Armed with a slew of former U.S. Trust wealth management veterans, Evercore Wealth Management has nearly doubled its assets under management to $1.4 billion in the past six months.

For the New York company's top executive, however, that's not nearly where he expects to be in five years: $5 billion.

"We are off to a good start in a turbulent environment," said Jeffrey S. Maurer, Evercore's chairman and chief executive. "But I would say we'd be disappointed if we weren't at $5 billion by our fifth anniversary. Right now, it is a question of how to get there. We are going to consider organic and inorganic means."

Maurer said Evercore, a division of Evercore Partners Inc., wants to get back to "an old-school asset management model" where advisers work more directly with investment clients.

"My partners are talented individuals that are capable of managing money and portfolios, and talking to customers," Maurer said. "At most shops, they can't do that."

Evercore, launched in November 2008, serves clients with more than $5 million of investable assets. It has a staff of 35 people, including 15 partners. Maurer said "probably 70%" of those partners are former executives of U.S. Trust. "The backbone of this organization are skilled portfolio managers that felt they could no longer conduct business the way that they wanted to."

Maurer, who was the CEO of U.S. Trust in 2003 when it was owned by Charles Schwab & Co., said he began recruiting executives from U.S. Trust after Bank of America bought it in 2007. "I think a lot of my colleagues realized that after Bank of America bought U.S. Trust, the basic wealth management service delivery model was going to change, and they were not going to have as rewarding of a position," he said. "When you look at it in general, these advisers wanted to deal directly with their customers, and they weren't going to be able to do that at B of A."

Consolidation has commoditized the wealth management business and for many larger companies, "portfolio managers" and "wealth advisers" have become very different jobs, analysts said.

Geoffrey Bobroff of Bobroff Consulting in East Greenwich, R.I., said companies like Fidelity Investments and Schwab have "detached" their portfolio managers from customers while smaller wealth management companies offer "more touch." Maurer "grew up at U.S. Trust serving high-net-worth clients, and there was a lot of hand-holding and touch," Bobroff said.

"I don't know that either model is right or wrong, and I think there is a place for both," Bobroff said. "The institutional approach allows you to scale a business better, but if you price products correctly, either can work, and ultimately the investor decides what they are more interested in."

Maurer said most wealth management companies "are built to create scale. We are interested in partnering with our clients to produce the best results for them. If we do a good job at that, we are confident we can have a profitable business."
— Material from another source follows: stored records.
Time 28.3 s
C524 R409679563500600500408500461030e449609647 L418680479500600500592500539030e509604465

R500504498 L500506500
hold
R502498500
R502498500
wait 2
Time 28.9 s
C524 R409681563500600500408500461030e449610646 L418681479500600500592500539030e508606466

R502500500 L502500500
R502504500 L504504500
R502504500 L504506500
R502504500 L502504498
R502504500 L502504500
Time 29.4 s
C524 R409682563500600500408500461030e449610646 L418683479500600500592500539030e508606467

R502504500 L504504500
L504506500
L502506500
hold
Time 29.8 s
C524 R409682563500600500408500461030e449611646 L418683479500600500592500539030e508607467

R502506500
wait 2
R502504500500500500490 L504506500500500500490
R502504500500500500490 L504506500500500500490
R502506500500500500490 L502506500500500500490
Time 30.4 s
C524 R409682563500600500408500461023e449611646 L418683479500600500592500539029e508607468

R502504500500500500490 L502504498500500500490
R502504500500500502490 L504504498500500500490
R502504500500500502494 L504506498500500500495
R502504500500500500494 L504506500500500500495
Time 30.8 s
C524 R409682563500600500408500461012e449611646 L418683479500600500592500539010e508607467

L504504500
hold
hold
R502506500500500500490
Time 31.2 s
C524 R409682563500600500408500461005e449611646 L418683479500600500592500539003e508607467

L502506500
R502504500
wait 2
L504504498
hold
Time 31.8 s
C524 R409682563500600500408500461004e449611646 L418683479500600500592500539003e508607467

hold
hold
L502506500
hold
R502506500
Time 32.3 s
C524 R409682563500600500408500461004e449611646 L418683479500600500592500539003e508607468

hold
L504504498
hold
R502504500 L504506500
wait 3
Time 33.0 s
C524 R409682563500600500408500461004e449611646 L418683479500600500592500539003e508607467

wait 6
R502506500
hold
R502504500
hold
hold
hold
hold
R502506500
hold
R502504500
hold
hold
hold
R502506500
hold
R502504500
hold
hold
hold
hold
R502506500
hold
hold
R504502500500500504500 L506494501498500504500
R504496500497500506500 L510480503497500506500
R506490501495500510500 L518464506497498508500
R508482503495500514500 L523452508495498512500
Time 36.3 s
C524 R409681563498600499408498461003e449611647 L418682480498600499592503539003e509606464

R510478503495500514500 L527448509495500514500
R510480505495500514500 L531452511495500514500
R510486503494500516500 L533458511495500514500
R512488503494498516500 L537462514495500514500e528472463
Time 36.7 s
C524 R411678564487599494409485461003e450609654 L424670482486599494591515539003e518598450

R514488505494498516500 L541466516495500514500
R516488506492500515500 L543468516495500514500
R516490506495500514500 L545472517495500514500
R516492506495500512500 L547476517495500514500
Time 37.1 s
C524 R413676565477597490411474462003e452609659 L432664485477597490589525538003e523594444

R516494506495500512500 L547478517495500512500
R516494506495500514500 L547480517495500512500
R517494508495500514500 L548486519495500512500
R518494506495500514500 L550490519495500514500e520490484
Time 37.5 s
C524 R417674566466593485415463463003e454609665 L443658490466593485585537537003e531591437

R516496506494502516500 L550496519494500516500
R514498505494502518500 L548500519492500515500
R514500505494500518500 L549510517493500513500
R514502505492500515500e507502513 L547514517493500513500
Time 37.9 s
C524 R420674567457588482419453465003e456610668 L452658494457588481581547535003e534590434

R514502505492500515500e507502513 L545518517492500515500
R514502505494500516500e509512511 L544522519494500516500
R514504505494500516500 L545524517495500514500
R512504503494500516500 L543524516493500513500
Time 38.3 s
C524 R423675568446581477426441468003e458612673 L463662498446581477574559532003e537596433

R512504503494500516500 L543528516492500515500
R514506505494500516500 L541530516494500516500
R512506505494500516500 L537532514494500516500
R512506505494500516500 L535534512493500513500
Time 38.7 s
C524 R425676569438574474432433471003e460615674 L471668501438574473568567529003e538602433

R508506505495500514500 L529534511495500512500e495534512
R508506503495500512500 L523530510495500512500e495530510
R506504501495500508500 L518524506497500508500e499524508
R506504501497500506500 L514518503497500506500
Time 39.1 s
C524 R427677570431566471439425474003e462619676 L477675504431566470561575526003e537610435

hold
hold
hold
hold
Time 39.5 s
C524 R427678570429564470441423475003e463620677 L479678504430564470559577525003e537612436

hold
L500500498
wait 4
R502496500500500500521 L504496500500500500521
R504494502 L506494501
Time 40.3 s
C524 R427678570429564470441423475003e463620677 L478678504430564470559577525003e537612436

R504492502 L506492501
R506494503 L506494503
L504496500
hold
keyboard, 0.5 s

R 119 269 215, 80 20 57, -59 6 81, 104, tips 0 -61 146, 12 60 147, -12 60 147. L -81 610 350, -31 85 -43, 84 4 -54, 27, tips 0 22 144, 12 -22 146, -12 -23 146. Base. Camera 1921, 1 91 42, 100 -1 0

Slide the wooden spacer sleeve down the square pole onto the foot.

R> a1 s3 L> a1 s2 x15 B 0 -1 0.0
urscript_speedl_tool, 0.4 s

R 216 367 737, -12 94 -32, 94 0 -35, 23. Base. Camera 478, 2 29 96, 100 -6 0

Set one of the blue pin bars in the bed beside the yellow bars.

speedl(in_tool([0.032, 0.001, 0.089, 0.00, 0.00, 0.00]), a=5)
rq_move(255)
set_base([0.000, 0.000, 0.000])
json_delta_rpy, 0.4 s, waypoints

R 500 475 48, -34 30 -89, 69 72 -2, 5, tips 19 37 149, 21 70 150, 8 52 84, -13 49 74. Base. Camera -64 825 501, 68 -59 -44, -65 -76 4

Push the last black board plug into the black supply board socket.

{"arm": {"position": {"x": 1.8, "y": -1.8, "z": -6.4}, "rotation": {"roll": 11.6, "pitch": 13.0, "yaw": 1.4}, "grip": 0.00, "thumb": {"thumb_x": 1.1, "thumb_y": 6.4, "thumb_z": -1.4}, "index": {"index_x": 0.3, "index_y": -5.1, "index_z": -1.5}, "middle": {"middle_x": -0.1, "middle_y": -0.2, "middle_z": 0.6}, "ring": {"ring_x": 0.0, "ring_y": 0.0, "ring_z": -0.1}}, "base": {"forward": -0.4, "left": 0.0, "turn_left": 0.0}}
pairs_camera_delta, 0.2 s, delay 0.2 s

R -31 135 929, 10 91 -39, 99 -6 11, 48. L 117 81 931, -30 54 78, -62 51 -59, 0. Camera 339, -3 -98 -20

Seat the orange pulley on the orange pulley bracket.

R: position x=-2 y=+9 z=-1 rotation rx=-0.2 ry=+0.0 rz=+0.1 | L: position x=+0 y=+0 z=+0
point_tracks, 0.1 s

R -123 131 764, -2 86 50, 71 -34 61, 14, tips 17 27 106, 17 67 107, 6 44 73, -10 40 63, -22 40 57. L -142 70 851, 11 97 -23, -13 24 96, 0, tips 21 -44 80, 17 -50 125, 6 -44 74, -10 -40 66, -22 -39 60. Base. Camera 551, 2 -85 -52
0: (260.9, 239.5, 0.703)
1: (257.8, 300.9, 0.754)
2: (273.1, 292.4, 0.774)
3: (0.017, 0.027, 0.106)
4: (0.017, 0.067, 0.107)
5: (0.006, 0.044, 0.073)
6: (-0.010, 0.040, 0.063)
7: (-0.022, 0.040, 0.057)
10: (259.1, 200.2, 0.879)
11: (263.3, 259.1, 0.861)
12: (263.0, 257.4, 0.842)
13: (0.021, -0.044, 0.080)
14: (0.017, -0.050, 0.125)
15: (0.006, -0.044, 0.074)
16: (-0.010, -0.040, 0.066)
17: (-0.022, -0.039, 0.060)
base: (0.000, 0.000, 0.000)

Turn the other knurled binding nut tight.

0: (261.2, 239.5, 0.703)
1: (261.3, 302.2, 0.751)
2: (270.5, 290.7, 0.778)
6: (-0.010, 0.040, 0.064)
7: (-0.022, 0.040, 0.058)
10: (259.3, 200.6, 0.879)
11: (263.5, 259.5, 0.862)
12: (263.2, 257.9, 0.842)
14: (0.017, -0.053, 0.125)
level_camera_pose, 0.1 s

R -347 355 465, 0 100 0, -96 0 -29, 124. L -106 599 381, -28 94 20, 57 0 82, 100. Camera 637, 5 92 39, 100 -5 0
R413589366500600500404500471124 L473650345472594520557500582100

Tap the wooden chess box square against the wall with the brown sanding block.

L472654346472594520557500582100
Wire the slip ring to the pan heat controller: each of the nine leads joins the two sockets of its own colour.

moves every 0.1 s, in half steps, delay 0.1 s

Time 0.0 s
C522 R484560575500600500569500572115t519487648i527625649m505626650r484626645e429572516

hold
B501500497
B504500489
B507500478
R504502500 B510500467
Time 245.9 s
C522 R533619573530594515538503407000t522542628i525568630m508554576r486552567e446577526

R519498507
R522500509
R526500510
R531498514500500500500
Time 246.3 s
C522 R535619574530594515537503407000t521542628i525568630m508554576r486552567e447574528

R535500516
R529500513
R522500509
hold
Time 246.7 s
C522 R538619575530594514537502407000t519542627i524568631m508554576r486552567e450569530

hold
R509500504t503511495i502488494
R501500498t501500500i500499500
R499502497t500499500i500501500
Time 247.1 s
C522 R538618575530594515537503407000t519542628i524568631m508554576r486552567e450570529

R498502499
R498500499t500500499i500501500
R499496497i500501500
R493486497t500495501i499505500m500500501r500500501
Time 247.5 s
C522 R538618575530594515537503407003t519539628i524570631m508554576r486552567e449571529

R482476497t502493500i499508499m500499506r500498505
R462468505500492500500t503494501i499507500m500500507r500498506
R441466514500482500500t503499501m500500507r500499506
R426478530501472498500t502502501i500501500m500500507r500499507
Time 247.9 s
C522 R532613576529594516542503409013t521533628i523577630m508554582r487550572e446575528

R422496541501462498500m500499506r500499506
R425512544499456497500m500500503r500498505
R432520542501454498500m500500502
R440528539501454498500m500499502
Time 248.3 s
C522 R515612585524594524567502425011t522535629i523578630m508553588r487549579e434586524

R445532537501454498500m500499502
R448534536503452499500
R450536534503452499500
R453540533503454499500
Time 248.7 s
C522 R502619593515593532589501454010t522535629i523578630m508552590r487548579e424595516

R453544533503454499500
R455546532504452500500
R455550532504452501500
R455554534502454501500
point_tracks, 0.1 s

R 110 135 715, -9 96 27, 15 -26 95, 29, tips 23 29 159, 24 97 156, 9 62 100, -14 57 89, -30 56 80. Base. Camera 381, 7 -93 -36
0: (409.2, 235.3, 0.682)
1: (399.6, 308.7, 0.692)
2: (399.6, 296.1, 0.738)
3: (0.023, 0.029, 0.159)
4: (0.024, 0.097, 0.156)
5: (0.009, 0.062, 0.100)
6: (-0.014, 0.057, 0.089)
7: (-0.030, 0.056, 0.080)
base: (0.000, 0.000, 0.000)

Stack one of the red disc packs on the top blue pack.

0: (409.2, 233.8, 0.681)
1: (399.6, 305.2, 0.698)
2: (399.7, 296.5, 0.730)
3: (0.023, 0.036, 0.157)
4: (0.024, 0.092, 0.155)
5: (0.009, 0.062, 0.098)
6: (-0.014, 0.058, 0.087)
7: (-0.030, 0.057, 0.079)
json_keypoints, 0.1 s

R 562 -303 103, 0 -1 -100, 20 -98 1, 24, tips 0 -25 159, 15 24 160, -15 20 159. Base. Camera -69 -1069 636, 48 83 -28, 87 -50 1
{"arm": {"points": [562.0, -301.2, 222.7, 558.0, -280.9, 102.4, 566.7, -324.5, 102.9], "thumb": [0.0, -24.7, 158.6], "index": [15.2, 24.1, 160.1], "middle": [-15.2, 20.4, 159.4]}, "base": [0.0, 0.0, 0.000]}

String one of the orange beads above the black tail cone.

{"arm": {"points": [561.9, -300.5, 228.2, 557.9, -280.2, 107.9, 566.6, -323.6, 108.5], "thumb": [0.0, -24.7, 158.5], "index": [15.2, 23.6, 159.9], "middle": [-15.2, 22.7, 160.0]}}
Bobroff said: "Jeff is no fool. He spent years at U.S. Trust. He understands the economics and has priced his business accordingly. The old bank trust department model can work in this environment."

Evercore has been adding capabilities and expanding nationally for the past year.

On Tuesday, SEI Investments announced it entered into a multiyear agreement with Evercore, to provide outsourced back-office investment accounting and processing services. In May, Evercore bought Bank of America's special fiduciary services division and established Evercore Trust Co. to focus on providing investment management, independent fiduciary and trust services to independent benefit plans and large corporations. A month later, Evercore opened its first satellite office in San Francisco and added four partners and a senior adviser based in the office. The senior adviser, Charles "Butch" Swindells, was the western regional vice chairman for U.S. Trust Bank of America private wealth management.

Maurer said Evercore is interested in adding offices nationally.

"When I think about adding offices, I think about locations where Evercore Partners has offices — Los Angeles, Houston, Washington, D.C., and Boston," he said. "Evercore Partners is global, but Evercore Wealth Management is domestic so far."

Evercore Partners owns 51% of Evercore Wealth Management. The rest is owned by the unit's partners, Maurer said.

Evercore Wealth Management plans to expand organically and by going outside, Maurer said. "We have had meaningful growth in our first year, and we want to go out and develop more business the old-fashioned way — by going out and developing clients," he said. "But we are also always talking to other professionals in the wealth management business that believe our platform is the right way to approach clients, and that will accelerate our growth as well."

Evercore will also look for potential acquisitions, which could speed up its growth curve, Maurer said. "We have most of the capabilities that we need, we aren't planning to acquire to add capabilities," he said. "We are going to acquire to add either professionals or locations that are compelling."